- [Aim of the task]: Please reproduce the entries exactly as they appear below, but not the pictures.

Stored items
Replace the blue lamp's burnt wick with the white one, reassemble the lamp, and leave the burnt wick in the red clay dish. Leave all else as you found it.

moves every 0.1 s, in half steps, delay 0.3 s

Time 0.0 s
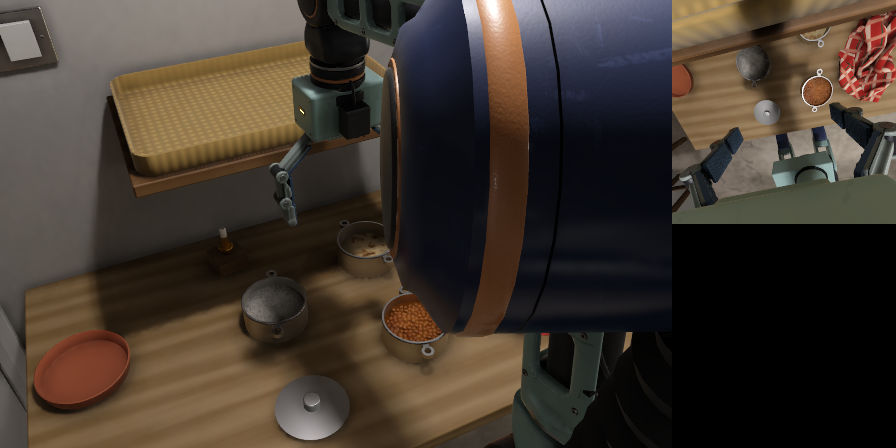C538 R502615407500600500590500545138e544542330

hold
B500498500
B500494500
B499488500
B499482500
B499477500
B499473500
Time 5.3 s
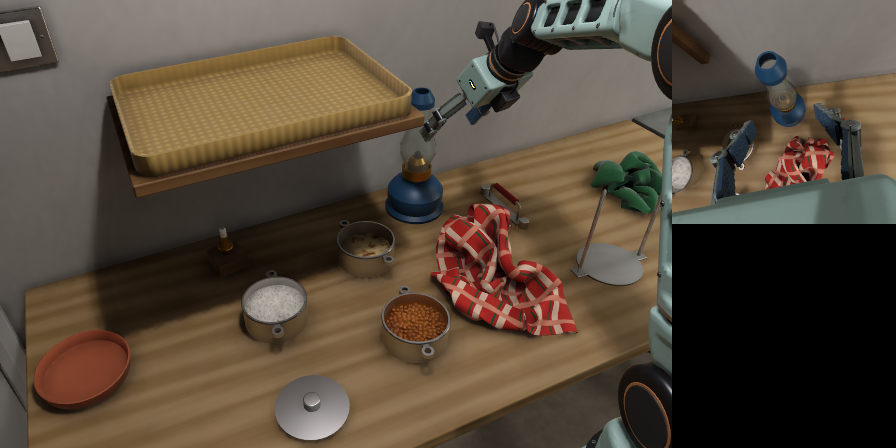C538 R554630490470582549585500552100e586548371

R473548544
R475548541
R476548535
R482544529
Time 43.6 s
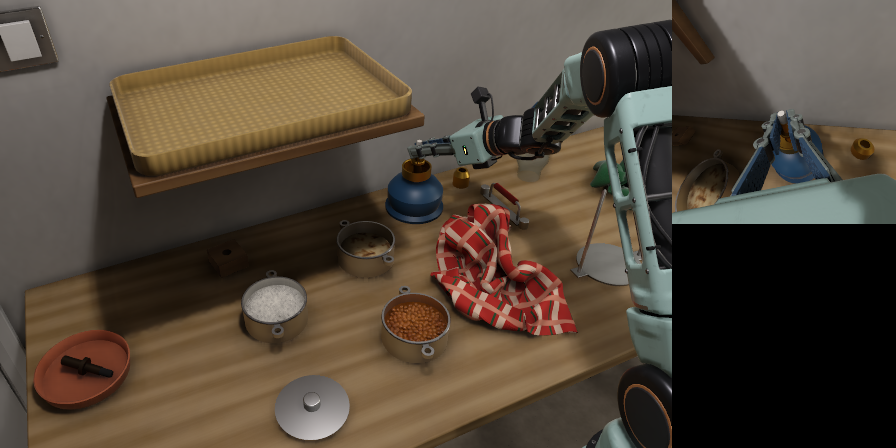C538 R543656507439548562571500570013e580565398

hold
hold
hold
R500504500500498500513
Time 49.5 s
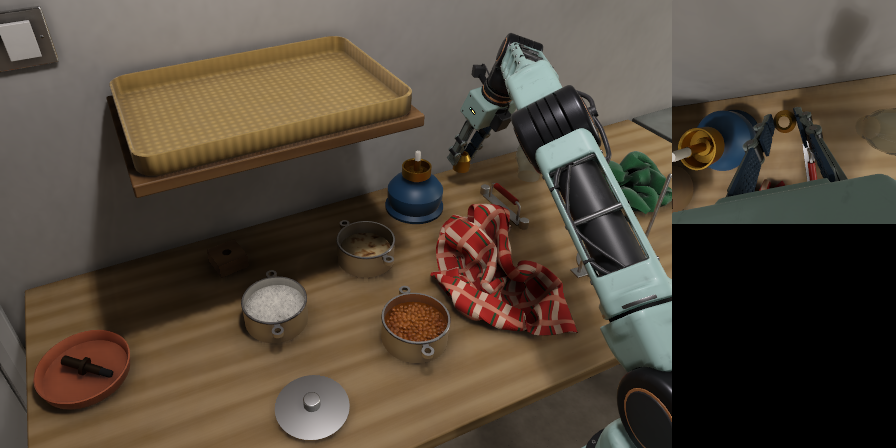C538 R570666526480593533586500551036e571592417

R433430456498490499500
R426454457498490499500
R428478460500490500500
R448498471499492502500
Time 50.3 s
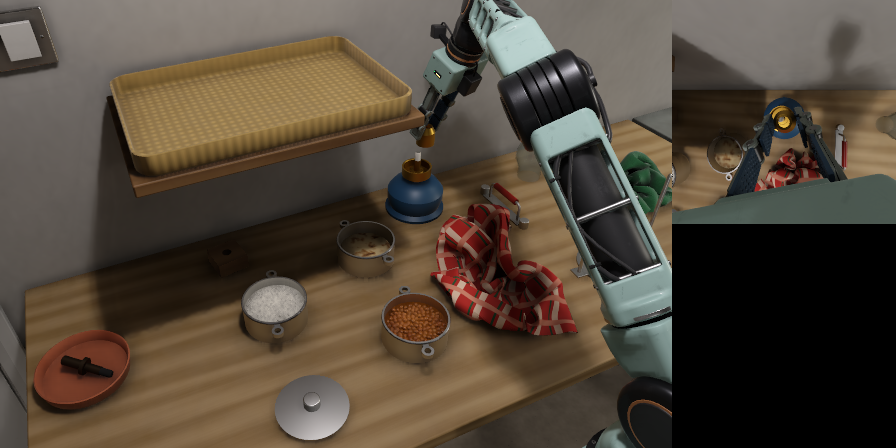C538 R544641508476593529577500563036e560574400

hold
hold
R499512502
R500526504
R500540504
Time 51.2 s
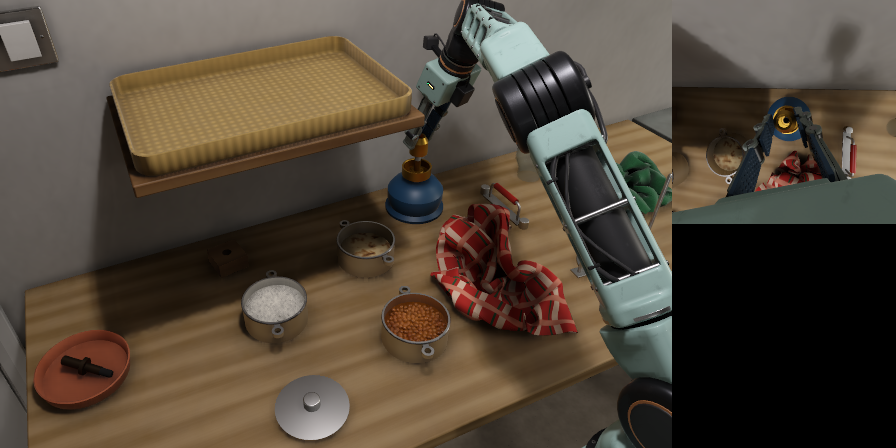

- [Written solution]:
Replace the blue lamp's burnt wick with the white one, reassemble the lamp, and leave the burnt wick in the red clay dish. Leave all else as you found it.

moves every 0.1 s, in half steps, delay 0.3 s

Time 0.0 s
C538 R502615407500600500590500545138e544542330

hold
B500498500
B500494500
B499488500
B499482500
B499477500
B499473500
Time 5.3 s
C538 R554630490470582549585500552100e586548371

R473548544
R475548541
R476548535
R482544529
Time 43.6 s
C538 R543656507439548562571500570013e580565398

hold
hold
hold
R500504500500498500513
Time 49.5 s
C538 R570666526480593533586500551036e571592417

R433430456498490499500
R426454457498490499500
R428478460500490500500
R448498471499492502500
Time 50.3 s
C538 R544641508476593529577500563036e560574400

hold
hold
R499512502
R500526504
R500540504
Time 51.2 s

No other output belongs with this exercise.